You’ve saved some money and chosen your volunteering placement. Now the real planning begins! Making sure you’re properly prepared can feel pretty overwhelming. To help you out, here are a few things to consider before you go volunteering abroad.
1. How much money do I need?
Hopefully you’ve got some savings to pay for your placement, but remember to calculate how much you’ll need and how long your savings are likely to last. Check what’s included in the cost of your volunteer placement (different volunteer companies will vary) and make sure you have enough left over for beers, transport, additional activities – plus a little extra in case of emergencies.
Research the cost of living too – £100 will go a lot further in most Asian countries than in Europe. You don’t want to arrive at your destination and realise you can’t afford to enjoy it properly. Similarly, if you’re in a remote place, you might find yourself without access to cash points. Plan ahead so you don’t get caught short. It’s no use having £1,000 in savings if you can’t access the cash when you need it.
2. Do I have subscriptions to cancel before I go?
It’s easy to sign up to contracts and subscriptions and then forget about them.
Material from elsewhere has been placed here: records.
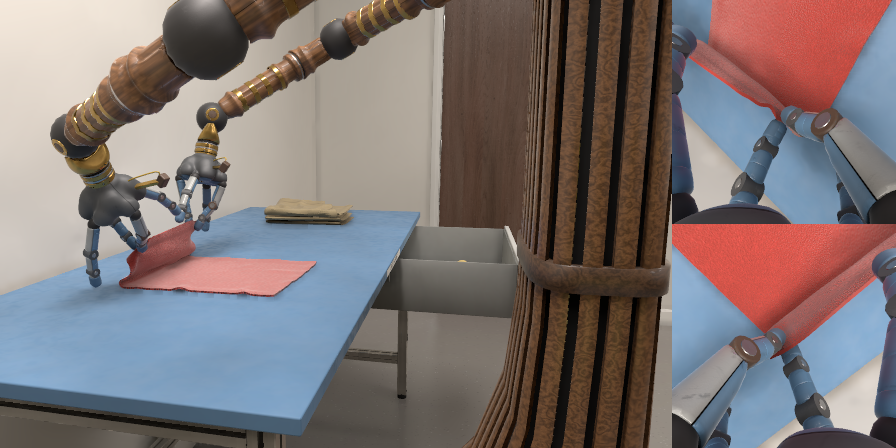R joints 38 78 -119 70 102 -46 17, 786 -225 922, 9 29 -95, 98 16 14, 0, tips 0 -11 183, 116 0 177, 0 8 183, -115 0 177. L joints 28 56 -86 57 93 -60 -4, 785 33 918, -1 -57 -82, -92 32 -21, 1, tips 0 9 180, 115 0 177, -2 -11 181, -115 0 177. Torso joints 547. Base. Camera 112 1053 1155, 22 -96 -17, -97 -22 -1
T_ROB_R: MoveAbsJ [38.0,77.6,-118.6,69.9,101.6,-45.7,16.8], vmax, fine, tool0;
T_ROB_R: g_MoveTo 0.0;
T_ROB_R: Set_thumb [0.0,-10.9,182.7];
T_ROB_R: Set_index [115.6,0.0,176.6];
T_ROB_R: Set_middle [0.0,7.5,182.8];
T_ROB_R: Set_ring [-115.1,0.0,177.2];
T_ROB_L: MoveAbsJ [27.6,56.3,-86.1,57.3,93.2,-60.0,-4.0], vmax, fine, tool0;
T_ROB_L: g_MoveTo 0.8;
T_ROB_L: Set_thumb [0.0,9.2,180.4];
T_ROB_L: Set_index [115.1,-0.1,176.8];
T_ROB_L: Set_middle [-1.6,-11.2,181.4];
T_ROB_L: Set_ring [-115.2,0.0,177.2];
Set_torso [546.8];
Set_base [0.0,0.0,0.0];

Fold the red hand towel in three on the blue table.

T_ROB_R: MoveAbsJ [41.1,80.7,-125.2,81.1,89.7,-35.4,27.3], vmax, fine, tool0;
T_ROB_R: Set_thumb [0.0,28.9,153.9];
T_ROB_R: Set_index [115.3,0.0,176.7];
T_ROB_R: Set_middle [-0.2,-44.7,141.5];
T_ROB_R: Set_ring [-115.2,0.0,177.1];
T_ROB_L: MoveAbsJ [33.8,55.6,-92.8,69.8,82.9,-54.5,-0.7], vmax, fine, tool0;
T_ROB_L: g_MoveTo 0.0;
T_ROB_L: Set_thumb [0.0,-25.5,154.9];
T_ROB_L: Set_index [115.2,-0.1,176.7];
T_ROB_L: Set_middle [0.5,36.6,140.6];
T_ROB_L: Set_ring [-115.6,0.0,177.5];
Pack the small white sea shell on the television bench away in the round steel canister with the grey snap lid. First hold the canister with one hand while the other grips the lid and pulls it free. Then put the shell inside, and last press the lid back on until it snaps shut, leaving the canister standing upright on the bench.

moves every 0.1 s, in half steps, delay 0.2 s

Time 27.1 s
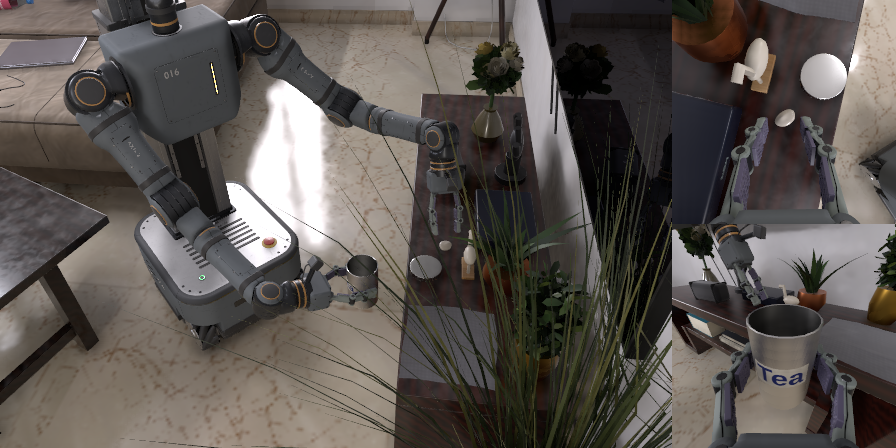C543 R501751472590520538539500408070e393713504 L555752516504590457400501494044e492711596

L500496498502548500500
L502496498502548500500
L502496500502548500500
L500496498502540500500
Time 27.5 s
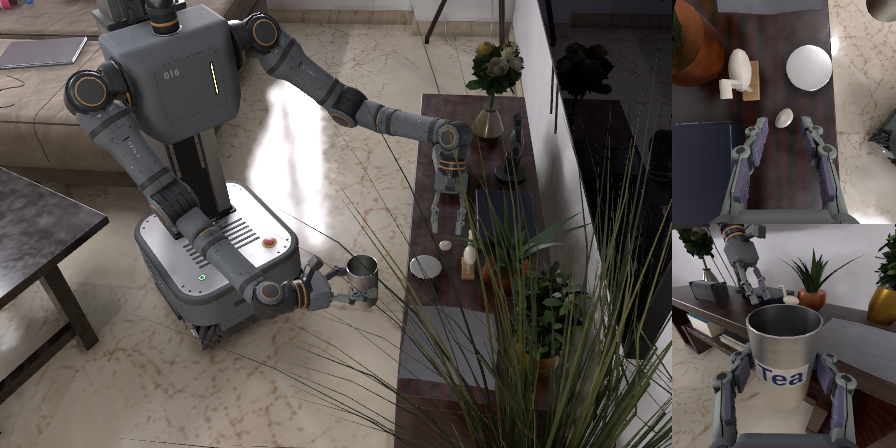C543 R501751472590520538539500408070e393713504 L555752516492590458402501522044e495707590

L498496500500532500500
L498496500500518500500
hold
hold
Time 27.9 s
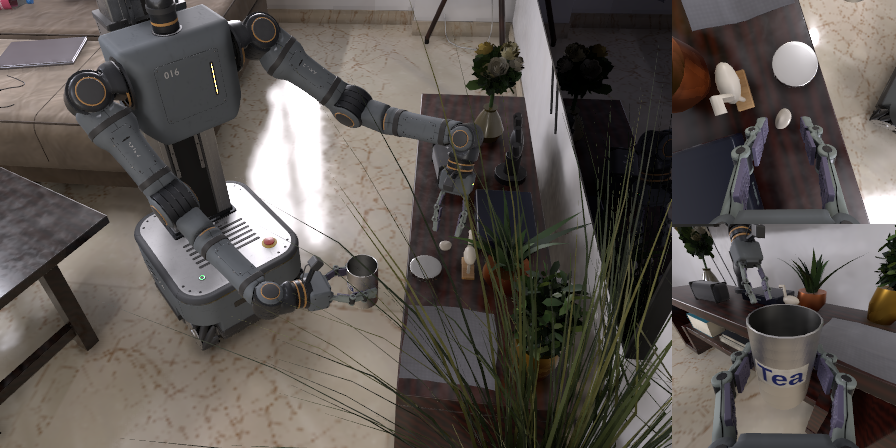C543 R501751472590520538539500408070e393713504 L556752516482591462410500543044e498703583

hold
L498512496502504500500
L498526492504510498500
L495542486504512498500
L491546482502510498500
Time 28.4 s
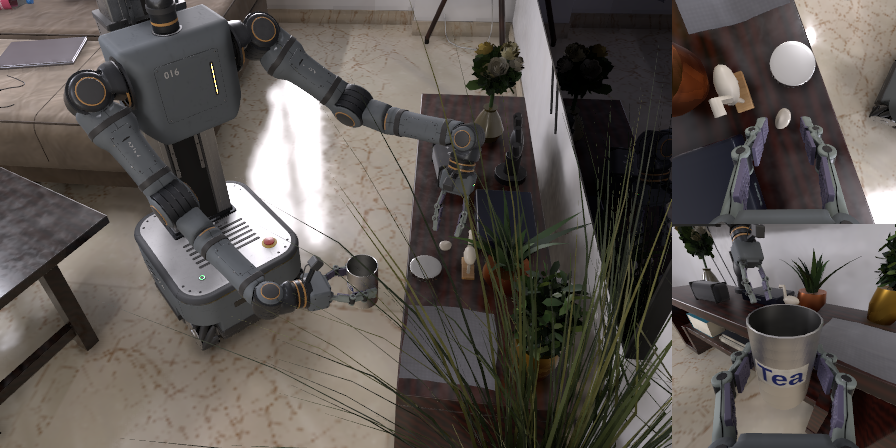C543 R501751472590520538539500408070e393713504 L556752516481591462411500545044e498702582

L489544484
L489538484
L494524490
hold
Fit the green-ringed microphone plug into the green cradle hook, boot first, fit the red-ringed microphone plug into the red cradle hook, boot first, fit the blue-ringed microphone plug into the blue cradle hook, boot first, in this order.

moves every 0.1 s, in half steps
But when you’re volunteering abroad, every penny counts. So cancelling any unnecessary subscriptions, memberships or gym passes can be a good way of making your money go a little further.
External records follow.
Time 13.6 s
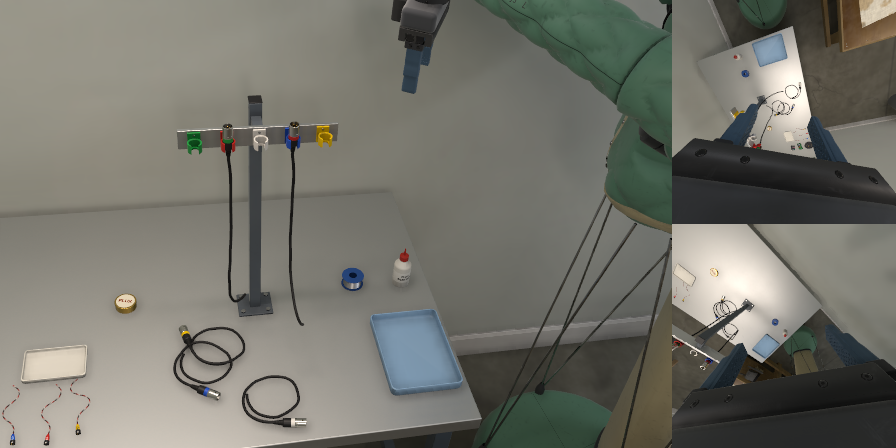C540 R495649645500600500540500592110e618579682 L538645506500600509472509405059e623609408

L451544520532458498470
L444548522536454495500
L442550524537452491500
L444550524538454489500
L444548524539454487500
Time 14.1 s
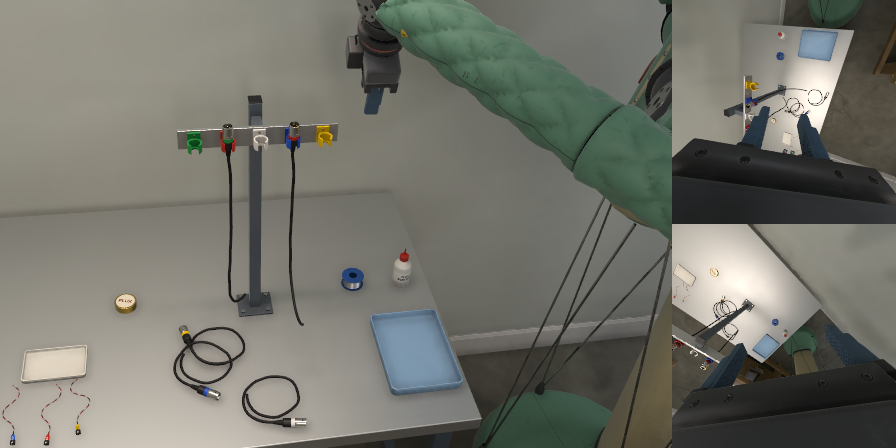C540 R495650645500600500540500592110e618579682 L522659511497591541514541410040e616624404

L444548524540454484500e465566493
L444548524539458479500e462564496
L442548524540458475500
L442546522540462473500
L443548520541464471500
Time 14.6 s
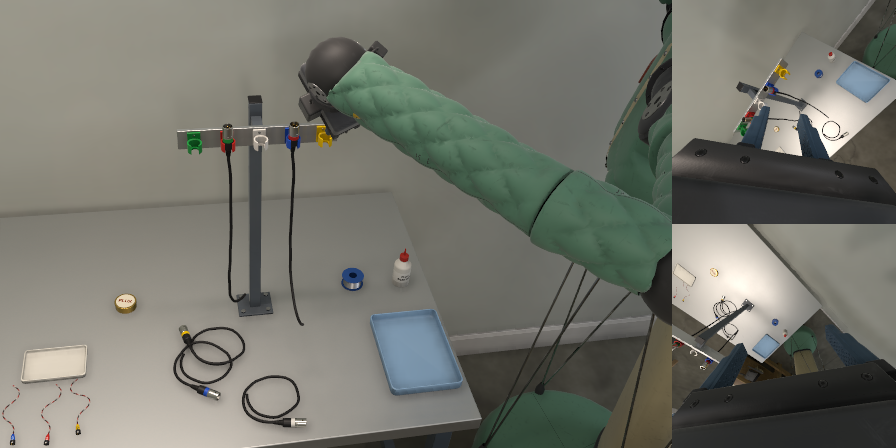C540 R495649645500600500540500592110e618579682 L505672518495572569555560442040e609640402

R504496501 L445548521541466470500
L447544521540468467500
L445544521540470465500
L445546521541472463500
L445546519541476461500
3. Argh, what should I pack?
Everyone’s placement will be different so think about what’s appropriate for your trip. For example, if you’re travelling somewhere without safe drinking water, bring a LifeStraw to stay hydrated without buying plastic bottles every day. Likewise, only packing bikinis and short skirts isn’t the best idea for somewhere women dress conservatively or if you’ll be doing manual work. Similarly, if you’ve secured a corporate placement in the city, a suit is a good idea. You get the picture.
4. What do I do with all my stuff?
Chances are you’ll be heading off with just you and your backpack (even if it’s so full it looks like it might burst at the seams). So, for the things you leave behind: can you sell them or donate to charity? It’s a great opportunity to get rid of all that junk you’d forgotten was sitting at the back of your wardrobe.
5. How will I communicate?
If you’re travelling somewhere English isn’t the first language, learn a few local phrases before you go. Even if the locals speak some English, they’ll appreciate you making the effort.
Once you’re on the road, you’ll want to contact home. Before you leave, check if your phone will work in the country you’re visiting or whether you can buy a local SIM card on arrival. Bring a portable battery charger and don’t forget the correct plug adaptor for your destination. Your phone is no use if you can’t charge it!
6. Remembering to take malarial pills every day is a pain – do I really have to?
As my housemate used to tell us repeatedly after she recovered from malaria in Africa: “malaria is no joke”. Check whether the area you’re visiting is a high risk malaria zone and, if so, speak to a specialist travel nurse about anti-malarials. Ditto other vaccinations. Find out which tropical illnesses are common in the area you’re visiting and organise suitable vaccinations. It’s just not worth the risk.
7. Some of the “boring stuff” is really expensive – should I even bother?
Let’s face it, it can be tempting to scrimp on travel insurance – or skip it altogether – when you’re worried about money, and just hope nothing goes wrong. If it does, trust me, you’ll be pleased you spent some money on adequate cover.
There will be lots of other “boring extras” (vaccinations, visas, hiking boots, mosquito nets) that can add a hefty amount to the cost of your trip. Think carefully about what you’ll need; when you’re stuck in the jungle being massacred by mozzies, that £30 you didn’t want to spend on a mosquito net won’t seem like so much money after all.
8. Do I need a visa?
For some countries, you might need to apply for a visa, particularly if you’re planning on staying longer term. While many volunteer placements might advise you on the type of visa you need, most won’t organise your visa for you. Check if you’re responsible for the visa process and, if so, do your research carefully. Remember, you might have to leave your passport at the embassy for a few days for processing so try not to leave your application until right at the last minute.
9. What if something goes wrong?
Not everything is going to go exactly according to plan – particularly if you’re going away for a long time. Your bus might break down, you might get lost or a storm might ruin your plans for a weekend of sunbathing. And that’s OK. Treat it as part of the adventure and enjoy the ride. And if something bigger goes wrong? That’s why you have insurance.
10. What am I going to do when I get home?
The last thing you want to think about before you’ve even left is what you’re going to do when your trip is over. But time really does fly when you’re having fun and before you know it, your flight will be touching down back home. To make sure you’re prepared for the next step, try to have an idea of whether you’ll be going back to your studies, looking for work etc. to make it smoother when you do get home.
Don’t forget, volunteering abroad can be a great addition to your CV by proving you have experience for the field you want to move into. Whatever you have planned next, good luck!